There were sixteen student-apprentices at Grampion. They were unpaid, and classed as amateurs, but each of them was permitted by Equity to appear in three plays during the summer. Higher in the hierarchy were the permanent stock company, with Mr. Andrew Deacon and Miss Mahala Vale as leads, and other visiting professional actors and 'guest stars' who appeared in one or two out of the schedule of ten plays presented during the summer of 1938.
To-night eleven out of the sixteen apprentices had come, and were being dramatic over veal loaf, cottage-fried potatoes, coleslaw, stuffed peppers, and huckleberry pie about a table which was made of two retired barn doors resting on saw horses.

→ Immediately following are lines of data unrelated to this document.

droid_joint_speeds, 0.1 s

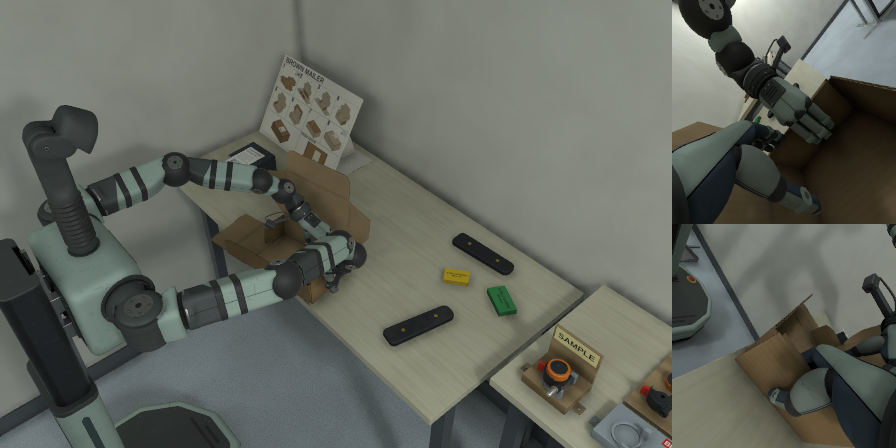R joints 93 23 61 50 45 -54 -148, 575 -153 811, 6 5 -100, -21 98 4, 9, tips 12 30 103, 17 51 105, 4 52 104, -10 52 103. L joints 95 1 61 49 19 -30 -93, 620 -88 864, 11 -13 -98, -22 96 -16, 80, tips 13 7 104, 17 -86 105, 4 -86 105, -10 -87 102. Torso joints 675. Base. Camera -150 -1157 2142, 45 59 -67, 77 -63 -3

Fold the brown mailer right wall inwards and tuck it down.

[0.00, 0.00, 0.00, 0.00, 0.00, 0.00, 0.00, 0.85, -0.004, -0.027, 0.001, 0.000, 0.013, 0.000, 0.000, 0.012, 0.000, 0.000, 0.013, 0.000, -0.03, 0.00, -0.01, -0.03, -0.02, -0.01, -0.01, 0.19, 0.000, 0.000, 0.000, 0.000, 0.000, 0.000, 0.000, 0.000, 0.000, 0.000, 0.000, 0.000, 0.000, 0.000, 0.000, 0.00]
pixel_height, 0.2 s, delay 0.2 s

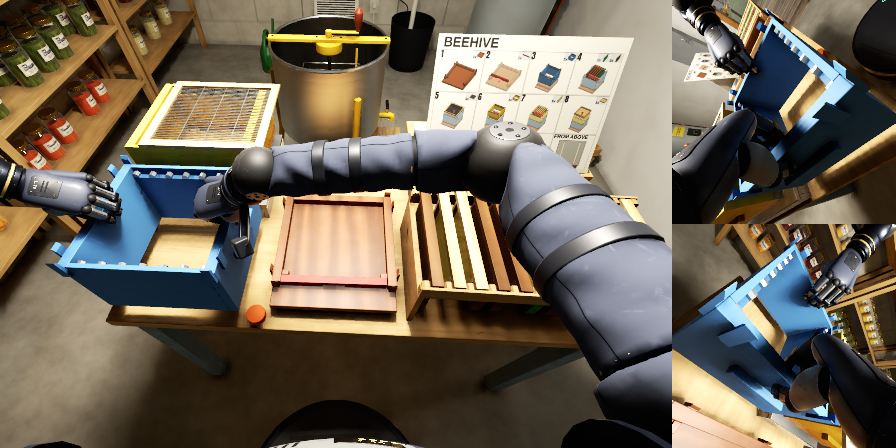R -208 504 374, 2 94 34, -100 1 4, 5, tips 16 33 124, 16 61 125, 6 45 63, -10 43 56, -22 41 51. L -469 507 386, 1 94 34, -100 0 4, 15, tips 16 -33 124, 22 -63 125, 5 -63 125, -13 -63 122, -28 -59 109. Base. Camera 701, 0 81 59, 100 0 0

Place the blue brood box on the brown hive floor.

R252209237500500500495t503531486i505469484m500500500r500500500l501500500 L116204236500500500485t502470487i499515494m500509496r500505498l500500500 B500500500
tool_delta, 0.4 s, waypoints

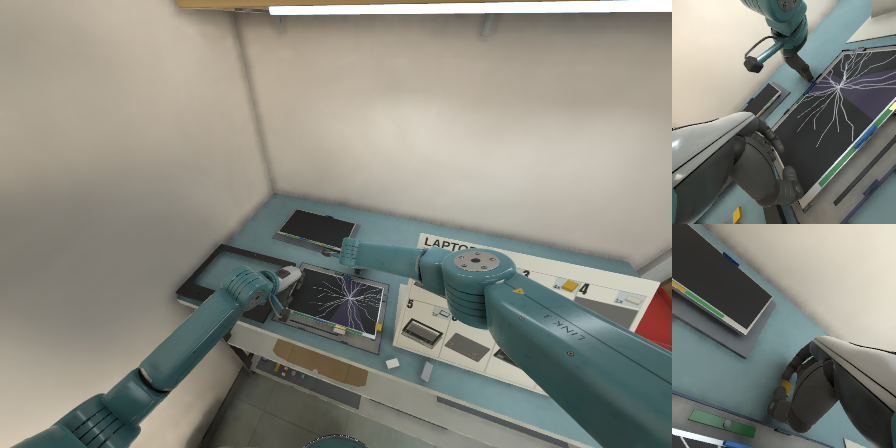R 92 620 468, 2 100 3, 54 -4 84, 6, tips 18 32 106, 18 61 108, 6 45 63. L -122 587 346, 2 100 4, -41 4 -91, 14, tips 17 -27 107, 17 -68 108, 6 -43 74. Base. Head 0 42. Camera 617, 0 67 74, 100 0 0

Pete Chew, the rich and roundly young, of whom it was already obvious that his best role in the theatre world would be donating scholarships to the hat-check girls in night clubs, had wondrously changed from overalls (by Abercrombie, Fitch) to chequed grey trousers, black and white shoes, and a sweater from the Isle of Uist. (But why Uist?) He had been buzzing about Toni Titmus at the workshop; now, as Bethel ventured into the dining-room, Pete looked brightly at her, approached her with a festive waddle, seized her arm and cheered, 'Uncle Pete'll sit beside you, pretty-pretty, and save you from the sharks.'
'So the poor little rich boy is going to tell another prospect how unappreciated he is,' said Marian Croy, the teacher-secretary-apprentice.
'Let him alone. Maybe he'll put money into a show for us someday!' screamed Toni.
'I don't think it's nice of you to mock a fellow-traveller on the gipsy trail of the arts,' said Harry Mihick.
Bethel listened doubtfully. But Cynthia Aleshire was talking about things called 'functionalism' and 'formalism' in stage settings, and how you can play Macbeth all up and down and under a staircase.